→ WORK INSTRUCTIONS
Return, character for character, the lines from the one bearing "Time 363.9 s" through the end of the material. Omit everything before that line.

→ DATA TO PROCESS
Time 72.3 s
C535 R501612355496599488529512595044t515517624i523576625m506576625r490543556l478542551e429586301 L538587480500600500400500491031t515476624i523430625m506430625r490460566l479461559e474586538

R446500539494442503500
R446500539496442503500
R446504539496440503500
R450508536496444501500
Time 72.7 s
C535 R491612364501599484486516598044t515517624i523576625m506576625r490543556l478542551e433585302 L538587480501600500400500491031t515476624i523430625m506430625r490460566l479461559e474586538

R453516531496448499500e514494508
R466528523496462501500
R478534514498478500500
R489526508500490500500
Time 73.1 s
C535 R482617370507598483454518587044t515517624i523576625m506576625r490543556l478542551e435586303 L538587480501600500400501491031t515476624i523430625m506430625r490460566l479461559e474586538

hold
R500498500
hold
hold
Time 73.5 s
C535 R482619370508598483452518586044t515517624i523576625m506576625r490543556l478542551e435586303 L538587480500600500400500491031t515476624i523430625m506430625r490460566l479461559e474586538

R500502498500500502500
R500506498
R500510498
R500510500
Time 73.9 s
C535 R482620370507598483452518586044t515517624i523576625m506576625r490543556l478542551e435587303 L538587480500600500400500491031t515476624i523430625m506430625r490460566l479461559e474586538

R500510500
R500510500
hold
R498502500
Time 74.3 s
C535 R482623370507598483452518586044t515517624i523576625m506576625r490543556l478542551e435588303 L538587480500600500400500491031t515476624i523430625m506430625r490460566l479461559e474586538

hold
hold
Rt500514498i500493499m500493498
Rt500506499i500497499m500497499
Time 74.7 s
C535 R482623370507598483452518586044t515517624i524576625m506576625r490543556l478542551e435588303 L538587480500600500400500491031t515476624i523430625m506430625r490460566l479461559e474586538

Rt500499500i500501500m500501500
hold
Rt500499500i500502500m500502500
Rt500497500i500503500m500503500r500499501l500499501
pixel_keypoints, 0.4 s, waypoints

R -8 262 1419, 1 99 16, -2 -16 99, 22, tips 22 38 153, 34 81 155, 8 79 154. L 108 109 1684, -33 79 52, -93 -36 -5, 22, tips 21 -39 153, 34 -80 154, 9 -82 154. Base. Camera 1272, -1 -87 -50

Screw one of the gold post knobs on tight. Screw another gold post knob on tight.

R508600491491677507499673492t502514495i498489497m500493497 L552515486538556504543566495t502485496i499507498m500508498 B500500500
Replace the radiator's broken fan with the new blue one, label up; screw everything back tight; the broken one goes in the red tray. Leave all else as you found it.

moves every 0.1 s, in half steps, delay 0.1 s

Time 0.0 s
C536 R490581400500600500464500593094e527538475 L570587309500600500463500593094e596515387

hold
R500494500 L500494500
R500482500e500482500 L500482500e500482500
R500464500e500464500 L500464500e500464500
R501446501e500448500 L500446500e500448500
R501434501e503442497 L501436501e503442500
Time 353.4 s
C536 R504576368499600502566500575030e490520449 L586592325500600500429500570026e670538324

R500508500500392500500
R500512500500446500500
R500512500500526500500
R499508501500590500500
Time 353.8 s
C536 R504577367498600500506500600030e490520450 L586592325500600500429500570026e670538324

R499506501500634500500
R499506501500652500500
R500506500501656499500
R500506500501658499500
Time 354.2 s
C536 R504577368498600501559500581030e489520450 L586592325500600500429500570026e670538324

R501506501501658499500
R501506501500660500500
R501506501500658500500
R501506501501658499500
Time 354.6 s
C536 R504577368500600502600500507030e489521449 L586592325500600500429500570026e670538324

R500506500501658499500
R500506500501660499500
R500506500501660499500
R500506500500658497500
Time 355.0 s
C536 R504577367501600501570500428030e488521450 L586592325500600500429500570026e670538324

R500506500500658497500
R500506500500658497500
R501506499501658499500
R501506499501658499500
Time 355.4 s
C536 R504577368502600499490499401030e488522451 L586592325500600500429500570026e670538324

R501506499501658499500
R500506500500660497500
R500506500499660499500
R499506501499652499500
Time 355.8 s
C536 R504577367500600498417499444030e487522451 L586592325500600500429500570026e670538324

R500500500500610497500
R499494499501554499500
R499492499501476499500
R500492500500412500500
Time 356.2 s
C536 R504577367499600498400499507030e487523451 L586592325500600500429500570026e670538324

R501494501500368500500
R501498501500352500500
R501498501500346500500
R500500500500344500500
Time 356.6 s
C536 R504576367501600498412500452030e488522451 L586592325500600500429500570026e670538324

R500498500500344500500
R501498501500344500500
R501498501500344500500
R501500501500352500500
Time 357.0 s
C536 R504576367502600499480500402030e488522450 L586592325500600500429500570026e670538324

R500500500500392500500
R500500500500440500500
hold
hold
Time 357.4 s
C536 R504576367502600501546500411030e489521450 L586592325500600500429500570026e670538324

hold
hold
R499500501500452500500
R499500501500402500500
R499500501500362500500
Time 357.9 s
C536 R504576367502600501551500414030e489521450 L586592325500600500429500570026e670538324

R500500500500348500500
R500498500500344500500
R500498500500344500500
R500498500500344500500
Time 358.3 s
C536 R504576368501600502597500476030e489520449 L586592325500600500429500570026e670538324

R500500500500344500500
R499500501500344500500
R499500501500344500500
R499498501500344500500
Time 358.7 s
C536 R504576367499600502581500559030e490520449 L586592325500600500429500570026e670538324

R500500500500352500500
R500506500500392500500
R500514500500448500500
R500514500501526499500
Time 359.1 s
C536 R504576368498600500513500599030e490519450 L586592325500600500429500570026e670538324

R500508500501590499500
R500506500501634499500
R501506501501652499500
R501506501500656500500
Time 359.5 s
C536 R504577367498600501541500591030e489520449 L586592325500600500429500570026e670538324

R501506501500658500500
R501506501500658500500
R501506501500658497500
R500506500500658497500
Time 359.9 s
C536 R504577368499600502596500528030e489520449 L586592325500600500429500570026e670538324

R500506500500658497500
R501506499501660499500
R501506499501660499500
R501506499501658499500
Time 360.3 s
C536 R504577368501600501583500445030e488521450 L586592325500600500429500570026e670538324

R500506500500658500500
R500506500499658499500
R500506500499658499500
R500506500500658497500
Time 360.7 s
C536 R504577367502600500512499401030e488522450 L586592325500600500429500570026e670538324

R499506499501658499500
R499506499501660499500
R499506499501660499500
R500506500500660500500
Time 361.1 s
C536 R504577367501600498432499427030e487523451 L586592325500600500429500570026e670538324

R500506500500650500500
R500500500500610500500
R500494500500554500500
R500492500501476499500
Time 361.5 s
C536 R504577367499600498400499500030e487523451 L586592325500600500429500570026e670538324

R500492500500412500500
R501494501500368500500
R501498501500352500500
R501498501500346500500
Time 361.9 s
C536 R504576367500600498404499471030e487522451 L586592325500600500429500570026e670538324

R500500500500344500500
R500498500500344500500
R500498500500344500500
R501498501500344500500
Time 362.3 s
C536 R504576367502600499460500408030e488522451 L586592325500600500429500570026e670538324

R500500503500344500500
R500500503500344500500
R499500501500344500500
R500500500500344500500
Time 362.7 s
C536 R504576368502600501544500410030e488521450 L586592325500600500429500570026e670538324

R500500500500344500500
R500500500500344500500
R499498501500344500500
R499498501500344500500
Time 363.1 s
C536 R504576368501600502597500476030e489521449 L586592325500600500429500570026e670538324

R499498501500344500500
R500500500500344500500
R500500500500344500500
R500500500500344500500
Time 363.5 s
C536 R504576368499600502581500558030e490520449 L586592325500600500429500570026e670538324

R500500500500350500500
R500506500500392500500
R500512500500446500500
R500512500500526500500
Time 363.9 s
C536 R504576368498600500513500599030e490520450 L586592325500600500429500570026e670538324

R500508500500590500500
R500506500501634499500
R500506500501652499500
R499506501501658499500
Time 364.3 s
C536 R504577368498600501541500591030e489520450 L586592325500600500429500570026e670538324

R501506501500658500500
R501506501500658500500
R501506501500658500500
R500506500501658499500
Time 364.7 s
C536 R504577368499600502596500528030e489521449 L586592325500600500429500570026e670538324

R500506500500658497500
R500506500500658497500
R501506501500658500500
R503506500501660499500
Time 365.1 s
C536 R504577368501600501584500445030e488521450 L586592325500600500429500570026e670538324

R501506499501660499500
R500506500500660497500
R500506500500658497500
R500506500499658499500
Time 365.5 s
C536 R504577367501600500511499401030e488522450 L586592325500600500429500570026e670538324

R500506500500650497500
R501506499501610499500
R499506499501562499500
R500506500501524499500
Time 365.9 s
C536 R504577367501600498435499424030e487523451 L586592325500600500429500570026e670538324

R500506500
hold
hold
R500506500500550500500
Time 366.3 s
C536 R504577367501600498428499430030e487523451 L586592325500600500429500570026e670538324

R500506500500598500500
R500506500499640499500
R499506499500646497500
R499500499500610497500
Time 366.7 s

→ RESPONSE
Time 363.9 s
C536 R504576368498600500513500599030e490520450 L586592325500600500429500570026e670538324

R500508500500590500500
R500506500501634499500
R500506500501652499500
R499506501501658499500
Time 364.3 s
C536 R504577368498600501541500591030e489520450 L586592325500600500429500570026e670538324

R501506501500658500500
R501506501500658500500
R501506501500658500500
R500506500501658499500
Time 364.7 s
C536 R504577368499600502596500528030e489521449 L586592325500600500429500570026e670538324

R500506500500658497500
R500506500500658497500
R501506501500658500500
R503506500501660499500
Time 365.1 s
C536 R504577368501600501584500445030e488521450 L586592325500600500429500570026e670538324

R501506499501660499500
R500506500500660497500
R500506500500658497500
R500506500499658499500
Time 365.5 s
C536 R504577367501600500511499401030e488522450 L586592325500600500429500570026e670538324

R500506500500650497500
R501506499501610499500
R499506499501562499500
R500506500501524499500
Time 365.9 s
C536 R504577367501600498435499424030e487523451 L586592325500600500429500570026e670538324

R500506500
hold
hold
R500506500500550500500
Time 366.3 s
C536 R504577367501600498428499430030e487523451 L586592325500600500429500570026e670538324

R500506500500598500500
R500506500499640499500
R499506499500646497500
R499500499500610497500
Time 366.7 s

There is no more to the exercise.